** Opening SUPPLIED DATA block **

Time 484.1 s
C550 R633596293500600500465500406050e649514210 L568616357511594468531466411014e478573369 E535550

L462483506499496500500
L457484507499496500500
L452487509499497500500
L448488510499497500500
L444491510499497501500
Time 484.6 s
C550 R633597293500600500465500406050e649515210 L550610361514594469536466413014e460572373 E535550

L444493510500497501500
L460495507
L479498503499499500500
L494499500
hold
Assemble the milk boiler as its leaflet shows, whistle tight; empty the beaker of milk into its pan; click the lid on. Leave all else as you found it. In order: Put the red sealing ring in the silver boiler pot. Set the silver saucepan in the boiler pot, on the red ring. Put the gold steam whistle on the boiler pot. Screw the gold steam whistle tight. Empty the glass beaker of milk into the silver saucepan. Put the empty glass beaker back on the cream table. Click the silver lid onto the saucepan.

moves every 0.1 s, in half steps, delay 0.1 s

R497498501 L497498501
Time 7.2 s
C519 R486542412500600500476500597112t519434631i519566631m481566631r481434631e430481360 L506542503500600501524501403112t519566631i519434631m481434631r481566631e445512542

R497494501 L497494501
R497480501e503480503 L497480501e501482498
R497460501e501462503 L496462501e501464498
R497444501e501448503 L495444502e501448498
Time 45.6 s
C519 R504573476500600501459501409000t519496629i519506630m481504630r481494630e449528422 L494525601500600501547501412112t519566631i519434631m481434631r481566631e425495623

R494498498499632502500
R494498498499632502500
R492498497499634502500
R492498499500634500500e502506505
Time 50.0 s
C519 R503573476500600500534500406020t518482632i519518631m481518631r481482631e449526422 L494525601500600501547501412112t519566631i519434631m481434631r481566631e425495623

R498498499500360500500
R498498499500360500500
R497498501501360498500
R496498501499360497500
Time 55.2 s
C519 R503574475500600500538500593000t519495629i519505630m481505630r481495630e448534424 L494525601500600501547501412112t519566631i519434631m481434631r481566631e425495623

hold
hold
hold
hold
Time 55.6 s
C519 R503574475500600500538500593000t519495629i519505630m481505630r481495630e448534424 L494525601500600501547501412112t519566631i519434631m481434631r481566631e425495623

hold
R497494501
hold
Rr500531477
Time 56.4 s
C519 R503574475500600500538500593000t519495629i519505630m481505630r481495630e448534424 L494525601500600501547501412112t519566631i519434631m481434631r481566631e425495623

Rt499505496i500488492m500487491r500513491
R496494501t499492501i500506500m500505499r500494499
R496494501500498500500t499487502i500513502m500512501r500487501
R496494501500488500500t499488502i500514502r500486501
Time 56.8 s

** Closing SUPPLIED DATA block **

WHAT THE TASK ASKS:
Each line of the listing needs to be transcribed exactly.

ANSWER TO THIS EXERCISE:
Time 484.1 s
C550 R633596293500600500465500406050e649514210 L568616357511594468531466411014e478573369 E535550

L462483506499496500500
L457484507499496500500
L452487509499497500500
L448488510499497500500
L444491510499497501500
Time 484.6 s
C550 R633597293500600500465500406050e649515210 L550610361514594469536466413014e460572373 E535550

L444493510500497501500
L460495507
L479498503499499500500
L494499500
hold
Assemble the milk boiler as its leaflet shows, whistle tight; empty the beaker of milk into its pan; click the lid on. Leave all else as you found it. In order: Put the red sealing ring in the silver boiler pot. Set the silver saucepan in the boiler pot, on the red ring. Put the gold steam whistle on the boiler pot. Screw the gold steam whistle tight. Empty the glass beaker of milk into the silver saucepan. Put the empty glass beaker back on the cream table. Click the silver lid onto the saucepan.

moves every 0.1 s, in half steps, delay 0.1 s

R497498501 L497498501
Time 7.2 s
C519 R486542412500600500476500597112t519434631i519566631m481566631r481434631e430481360 L506542503500600501524501403112t519566631i519434631m481434631r481566631e445512542

R497494501 L497494501
R497480501e503480503 L497480501e501482498
R497460501e501462503 L496462501e501464498
R497444501e501448503 L495444502e501448498
Time 45.6 s
C519 R504573476500600501459501409000t519496629i519506630m481504630r481494630e449528422 L494525601500600501547501412112t519566631i519434631m481434631r481566631e425495623

R494498498499632502500
R494498498499632502500
R492498497499634502500
R492498499500634500500e502506505
Time 50.0 s
C519 R503573476500600500534500406020t518482632i519518631m481518631r481482631e449526422 L494525601500600501547501412112t519566631i519434631m481434631r481566631e425495623

R498498499500360500500
R498498499500360500500
R497498501501360498500
R496498501499360497500
Time 55.2 s
C519 R503574475500600500538500593000t519495629i519505630m481505630r481495630e448534424 L494525601500600501547501412112t519566631i519434631m481434631r481566631e425495623

hold
hold
hold
hold
Time 55.6 s
C519 R503574475500600500538500593000t519495629i519505630m481505630r481495630e448534424 L494525601500600501547501412112t519566631i519434631m481434631r481566631e425495623

hold
R497494501
hold
Rr500531477
Time 56.4 s
C519 R503574475500600500538500593000t519495629i519505630m481505630r481495630e448534424 L494525601500600501547501412112t519566631i519434631m481434631r481566631e425495623

Rt499505496i500488492m500487491r500513491
R496494501t499492501i500506500m500505499r500494499
R496494501500498500500t499487502i500513502m500512501r500487501
R496494501500488500500t499488502i500514502r500486501
Time 56.8 s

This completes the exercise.